Development easier than A-B-C
Posted by Steve Revill Fri, 30 Oct 2020 21:16:00 GMT
At the recent London show we launched DDE30, the new edition the Desktop Development Environment, to a wall of miniature faces via Zoom. If you weren’t able to attend, read on…
What’s inside?
- The Archimedes BASIC Compiler, ABC, has been updated to support BASIC constructs present in recent versions of the interpreter
- Allocate blocks of memory within FNs and PROCs with DIM LOCAL
- Extended forms of MODE, GCOL and COLOUR
- VDU as a function to read the VDU variables
- QUIT with a value places that in Sys$Error on exit
- Minor additions to AMU and the !Link front end
- The Norcroft C compiler, CC, has been extended to implement the latest C18 (ISO9899:2018) standard
- Static assertions, non-returning functions, generic type selection
- Variable alignment query and specifiers
- Anonymous structures and unions
- Various additions to the standard headers
- Extra library functions (already built in to RISC OS 5.28)
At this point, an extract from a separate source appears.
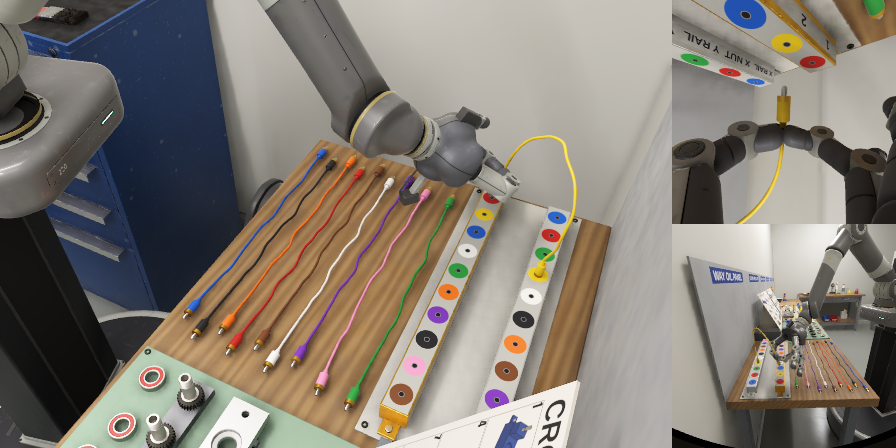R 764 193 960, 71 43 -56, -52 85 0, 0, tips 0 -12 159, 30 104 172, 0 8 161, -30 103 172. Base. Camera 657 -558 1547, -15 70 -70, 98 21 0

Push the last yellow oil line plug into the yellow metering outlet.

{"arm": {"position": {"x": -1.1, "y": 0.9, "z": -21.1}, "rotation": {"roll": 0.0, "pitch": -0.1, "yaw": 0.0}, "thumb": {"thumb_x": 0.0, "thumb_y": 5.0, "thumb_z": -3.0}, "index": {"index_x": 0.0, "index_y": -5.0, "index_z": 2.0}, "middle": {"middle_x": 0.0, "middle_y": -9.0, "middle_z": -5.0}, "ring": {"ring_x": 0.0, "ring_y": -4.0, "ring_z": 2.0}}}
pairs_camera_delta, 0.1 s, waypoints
- Highly compatible with the earlier C99 and C90 standards
- Updated manuals including various corrections since the last printed set
- Acorn Assembler
- Acorn C/C++
- Desktop Tools
- ABC
What it all means
If you’re not a programmer many of these terms may not seem relevant, but they are – software is always evolving. More powerful tools make it easier to develop interesting applications for RISC OS users, or to build upon existing bodies of software written for other popular operating systems.
Image courtesy of Pikrepo
Read more about the DDE in the frequently asked questions.
Obtaining your copy
Anyone with an active developer number (starting ‘DEV07’) from the last 12 months will receive a link to their copy shortly. To become a registered developer or to reactivate simply go to the DDE page and scroll to the bottom to choose the appropriate option to check out.
I’m impressed that RISC OS now has a modern C compiler that supports the latest version C18. Must have involved a lot of work to achieve this. Respect to the developers who did this.
And great to see it’s a free upgrade for developers who purchased the dev tools less than 12 months ago. Nice one.
I’ve made extensive use of ASSERT in ObjAsm in the past, very handy to catch assumptions you make are still true, and lamented the absence of something similar in C (without having to resort to macros with dummy typedefs).
Finally in C18 we get static assertions. Great!